In one embodiment the logic cell can be selectively configured to provide the value of the carry-in input at the carry-out output while also providing any function of the K inputs at the primary output.
In one embodiment, the logic cell can be selectively configured to provide the value of the carry-in input at the sum output while also providing any function of the K inputs at the primary output.
In one embodiment, the logic cell can be selectively configured to provide one bit of an adder with the sum appearing at the sum output and a carry appearing at the carry-out output. In one embodiment, the logic cell can be selectively configured to implement the final bit of a multi-bit adder with the sum appearing at the sum output and the carry-out output selectively driven to a pre-determined value (e.g., 0 or 1).
In various embodiments K≤4 such as K=3 or K=4. In another embodiment, K≥4 such as 4 or 6. K is not limited to these values and may be any non-negative integer value.
A method includes the step of a) providing K-input lookup table (LUT) circuitry comprising: i) a first (K−1)-input LUT and a second (K−1)-input LUT both sharing in common second through Kth inputs to the K-input LUT, each of the first and second (K−1)-input LUTs having an output, and ii) a first multiplexer having a first input coupled to the output of the first (K−1)-input LUT, a second input coupled to the output of the second (K−1)-input LUT, and a select input coupled to a first input of the K-input LUT circuitry, the first multiplexer providing a primary output Y of the logic cell.
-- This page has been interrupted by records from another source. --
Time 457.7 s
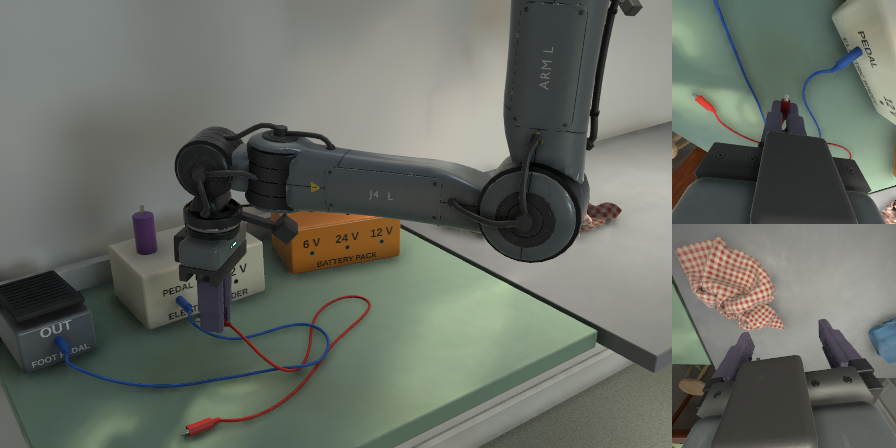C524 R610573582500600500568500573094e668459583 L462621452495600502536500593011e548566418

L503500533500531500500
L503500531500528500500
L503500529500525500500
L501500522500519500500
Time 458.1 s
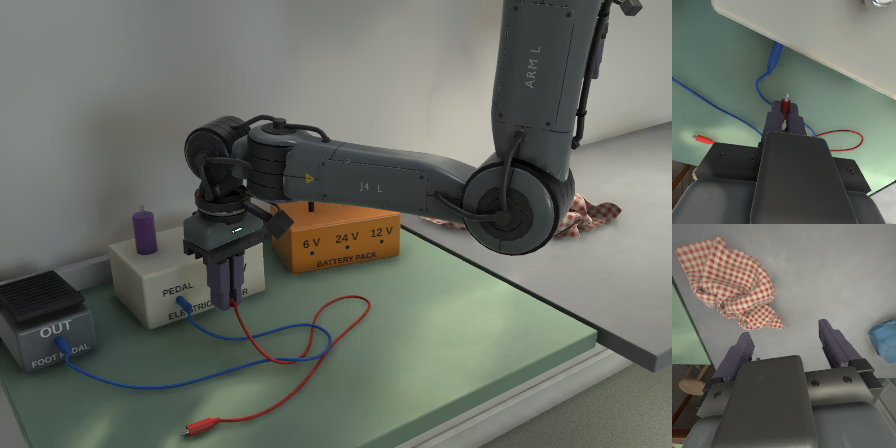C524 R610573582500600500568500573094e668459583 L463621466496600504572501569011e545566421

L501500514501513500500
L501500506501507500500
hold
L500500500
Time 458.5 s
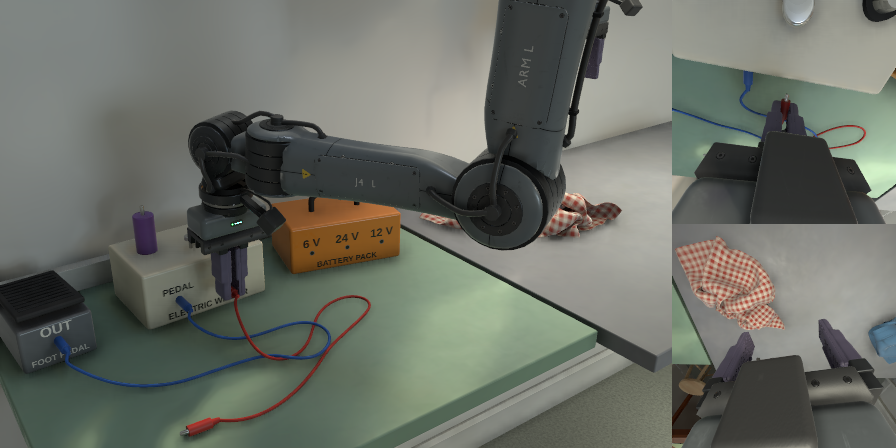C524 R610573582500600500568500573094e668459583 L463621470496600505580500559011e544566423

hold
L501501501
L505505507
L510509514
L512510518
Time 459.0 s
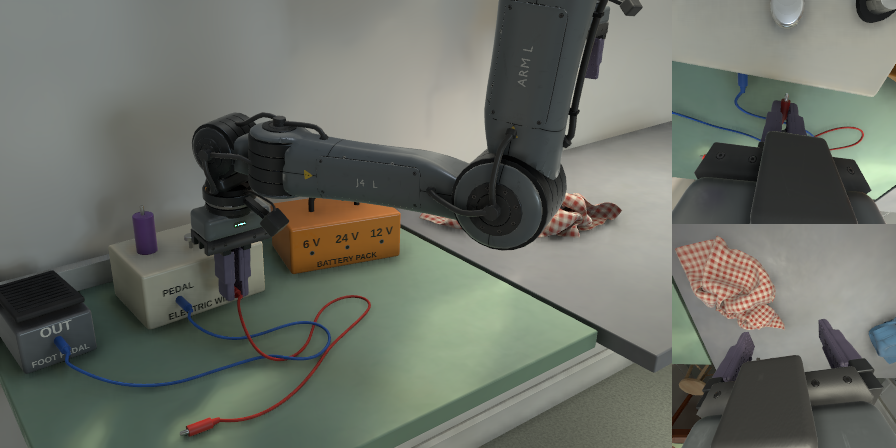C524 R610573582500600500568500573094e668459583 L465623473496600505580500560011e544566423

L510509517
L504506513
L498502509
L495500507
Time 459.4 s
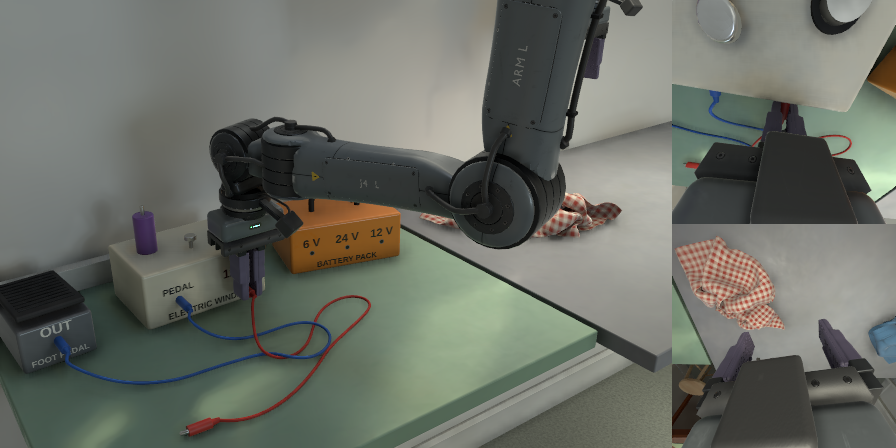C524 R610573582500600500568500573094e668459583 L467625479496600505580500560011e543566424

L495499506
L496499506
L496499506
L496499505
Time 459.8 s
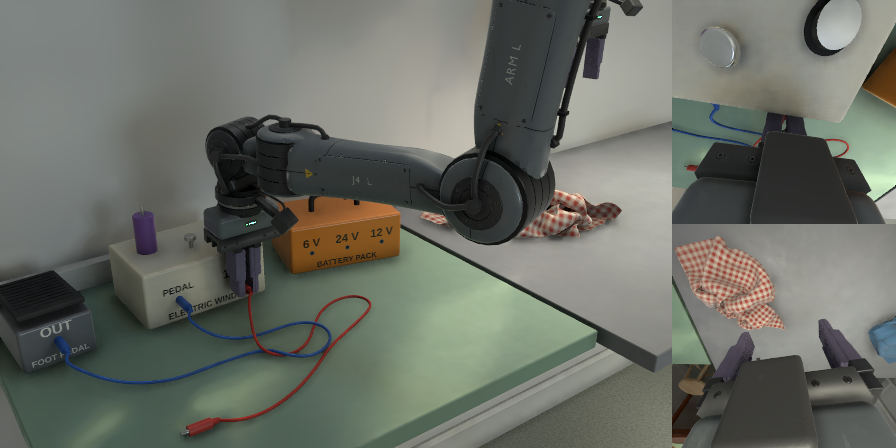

The method includes the step of b) providing a carry circuit coupled to receive a carry-in input (CI) and to generate a carry-out output (CO) and a sum output (S), wherein the carry-out output is selectively independent of Y, wherein the carry circuit comprises: i) an X multiplexer coupled to provide an output selected from one of a constant logic reference and the primary output; and ii) an exclusive-OR gate providing the sum output, wherein the exclusive-OR gate is coupled to receive the output of the X multiplexer as a first input and the carry-input as a second input. The method includes the step of c) generating the carry-out output selectively independent of Y, and d) propagating the carry-in input to a selected one of the carry-out output and the sum output of the logic cell.
The present invention is illustrated by way of example and not limitation in the figures of the accompanying drawings in which like references indicate similar elements and in which:
Persons of ordinary skill in the art will realize that the following description is illustrative only and not in any way limiting. Other aspects will readily suggest themselves to such skilled persons.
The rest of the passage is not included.